CONCURRING DECISION OF F. W. MURRAY:
- 1 concur in the decision reached by the majority. I wish to merely add the observation that, in my view, the employer in Wilson Automotive Belleville Ltd., [1980] OLRB Rep. Sept. 1337; partial dissent, [1980] OLRB Rep. Oct. 1574, had real justification in asking for a ratification vote among the employees in the bargaining unit.
Appendix
The Labour Relations Act
NOTICE TO EMPLOYEES
Posted by Order of the Ontario Labour Relations Board
We have issued this notice in compliance with an Order of the Ontario Labour Relations Board issued after a hearing in which both the Company and the Union had the opportunity to present evidence. The Ontario Labour Relations Board found that we violated the Ontario Labour Relations Act and has ordered us to inform our employees of their rights.
The Act gives all employees these rights:
To organize themselves;
To form, join or help unions to bargain as a group, through a
representative of their own choosing;
To act together for collective bargaining;
To refuse to do any and all of these things.
We assure all of our employees that:
WE WILL NOT do anything that interferes with the United Steelworkers of America as the certified bargaining agent representative of our employees.

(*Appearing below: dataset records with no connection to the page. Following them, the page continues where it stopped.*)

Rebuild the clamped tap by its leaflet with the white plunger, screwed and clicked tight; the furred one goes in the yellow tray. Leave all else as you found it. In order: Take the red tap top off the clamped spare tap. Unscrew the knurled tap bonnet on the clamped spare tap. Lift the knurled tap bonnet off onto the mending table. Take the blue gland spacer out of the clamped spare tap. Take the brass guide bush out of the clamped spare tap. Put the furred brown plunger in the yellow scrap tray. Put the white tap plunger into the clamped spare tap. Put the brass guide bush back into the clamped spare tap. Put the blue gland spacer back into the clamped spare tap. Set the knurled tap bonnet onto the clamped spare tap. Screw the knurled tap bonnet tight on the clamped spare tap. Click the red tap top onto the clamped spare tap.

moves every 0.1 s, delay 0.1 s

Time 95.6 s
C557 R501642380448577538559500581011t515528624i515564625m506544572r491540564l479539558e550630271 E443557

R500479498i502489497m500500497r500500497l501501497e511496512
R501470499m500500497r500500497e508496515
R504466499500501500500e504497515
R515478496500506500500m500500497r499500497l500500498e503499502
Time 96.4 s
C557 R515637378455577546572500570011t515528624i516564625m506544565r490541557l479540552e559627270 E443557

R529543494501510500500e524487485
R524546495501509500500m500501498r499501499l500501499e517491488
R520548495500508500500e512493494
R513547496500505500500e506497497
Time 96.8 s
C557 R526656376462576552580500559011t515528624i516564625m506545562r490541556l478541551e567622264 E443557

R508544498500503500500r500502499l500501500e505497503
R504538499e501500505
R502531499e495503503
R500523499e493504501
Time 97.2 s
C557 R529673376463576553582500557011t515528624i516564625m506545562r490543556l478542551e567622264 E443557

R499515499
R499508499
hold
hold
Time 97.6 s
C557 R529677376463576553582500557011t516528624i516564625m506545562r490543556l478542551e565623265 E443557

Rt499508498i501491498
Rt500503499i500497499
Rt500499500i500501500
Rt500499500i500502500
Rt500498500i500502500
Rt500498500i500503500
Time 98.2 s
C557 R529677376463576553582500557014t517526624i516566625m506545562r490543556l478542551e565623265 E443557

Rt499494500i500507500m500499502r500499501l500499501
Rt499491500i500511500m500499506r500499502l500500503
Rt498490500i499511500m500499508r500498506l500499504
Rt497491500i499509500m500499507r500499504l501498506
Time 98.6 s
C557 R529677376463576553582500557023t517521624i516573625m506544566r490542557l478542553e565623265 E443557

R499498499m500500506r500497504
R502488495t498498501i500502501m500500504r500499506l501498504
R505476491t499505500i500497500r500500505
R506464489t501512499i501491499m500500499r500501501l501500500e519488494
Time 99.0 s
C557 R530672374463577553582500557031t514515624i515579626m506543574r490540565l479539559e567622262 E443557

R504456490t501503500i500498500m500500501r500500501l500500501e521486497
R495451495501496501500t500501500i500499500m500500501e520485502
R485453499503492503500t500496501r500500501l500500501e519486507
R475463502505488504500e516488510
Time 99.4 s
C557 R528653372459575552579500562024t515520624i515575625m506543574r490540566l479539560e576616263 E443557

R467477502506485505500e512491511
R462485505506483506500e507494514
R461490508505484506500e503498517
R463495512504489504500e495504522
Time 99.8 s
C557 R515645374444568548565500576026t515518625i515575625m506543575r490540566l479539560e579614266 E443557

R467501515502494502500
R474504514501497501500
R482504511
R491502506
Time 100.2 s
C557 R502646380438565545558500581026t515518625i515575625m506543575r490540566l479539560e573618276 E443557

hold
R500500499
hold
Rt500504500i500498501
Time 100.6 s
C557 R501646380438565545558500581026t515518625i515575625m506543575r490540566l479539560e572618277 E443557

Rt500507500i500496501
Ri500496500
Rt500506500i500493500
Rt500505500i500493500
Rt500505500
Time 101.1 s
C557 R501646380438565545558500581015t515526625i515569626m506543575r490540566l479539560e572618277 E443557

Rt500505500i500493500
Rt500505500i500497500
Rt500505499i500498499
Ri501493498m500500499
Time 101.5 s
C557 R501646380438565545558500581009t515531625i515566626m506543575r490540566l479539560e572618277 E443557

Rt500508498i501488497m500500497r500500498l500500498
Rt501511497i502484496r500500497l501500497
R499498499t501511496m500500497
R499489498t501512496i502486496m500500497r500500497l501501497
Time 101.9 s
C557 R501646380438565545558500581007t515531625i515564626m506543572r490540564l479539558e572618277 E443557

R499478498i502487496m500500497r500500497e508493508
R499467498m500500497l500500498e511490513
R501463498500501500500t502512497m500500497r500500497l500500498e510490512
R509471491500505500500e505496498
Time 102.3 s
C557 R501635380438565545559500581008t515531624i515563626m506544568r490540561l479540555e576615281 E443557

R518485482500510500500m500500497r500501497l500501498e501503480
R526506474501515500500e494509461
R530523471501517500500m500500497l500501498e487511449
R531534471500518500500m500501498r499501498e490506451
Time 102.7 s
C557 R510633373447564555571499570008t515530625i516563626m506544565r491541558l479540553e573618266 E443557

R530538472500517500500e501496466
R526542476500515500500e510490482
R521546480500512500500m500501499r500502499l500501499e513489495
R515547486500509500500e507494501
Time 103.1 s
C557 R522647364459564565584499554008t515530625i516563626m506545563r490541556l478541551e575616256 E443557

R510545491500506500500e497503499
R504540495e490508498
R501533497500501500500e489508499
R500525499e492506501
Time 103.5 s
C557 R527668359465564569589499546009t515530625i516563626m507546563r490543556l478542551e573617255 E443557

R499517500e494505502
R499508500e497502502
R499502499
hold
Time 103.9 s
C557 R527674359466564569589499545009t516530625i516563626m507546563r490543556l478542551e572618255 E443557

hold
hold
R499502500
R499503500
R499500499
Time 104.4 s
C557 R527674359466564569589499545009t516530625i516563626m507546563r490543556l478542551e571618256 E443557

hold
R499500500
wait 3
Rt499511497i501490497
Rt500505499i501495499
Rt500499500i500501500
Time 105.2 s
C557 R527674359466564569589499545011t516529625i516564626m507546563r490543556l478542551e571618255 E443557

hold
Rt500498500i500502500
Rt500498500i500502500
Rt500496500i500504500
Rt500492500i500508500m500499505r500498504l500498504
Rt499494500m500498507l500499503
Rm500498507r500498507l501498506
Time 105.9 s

WE WILL execute collective agreements with the United Steelworkers of America incorporating all matters agreed to on December 3, 1980 for all certified bargaining units as directed by the Board.
WE WILL make whole all bargaining unit employees who suffered losses by reason of our failure to bargain in good faith as found and directed by the Board.
WE WILL comply with all other directions of the Ontario Labour Relations Board.
FOTOMAT CANADA LIMITED
per: (Authorized Representative)
This is an official notice of the Board and must not be removed or defaced.
DATED this 13th day of February . 1981.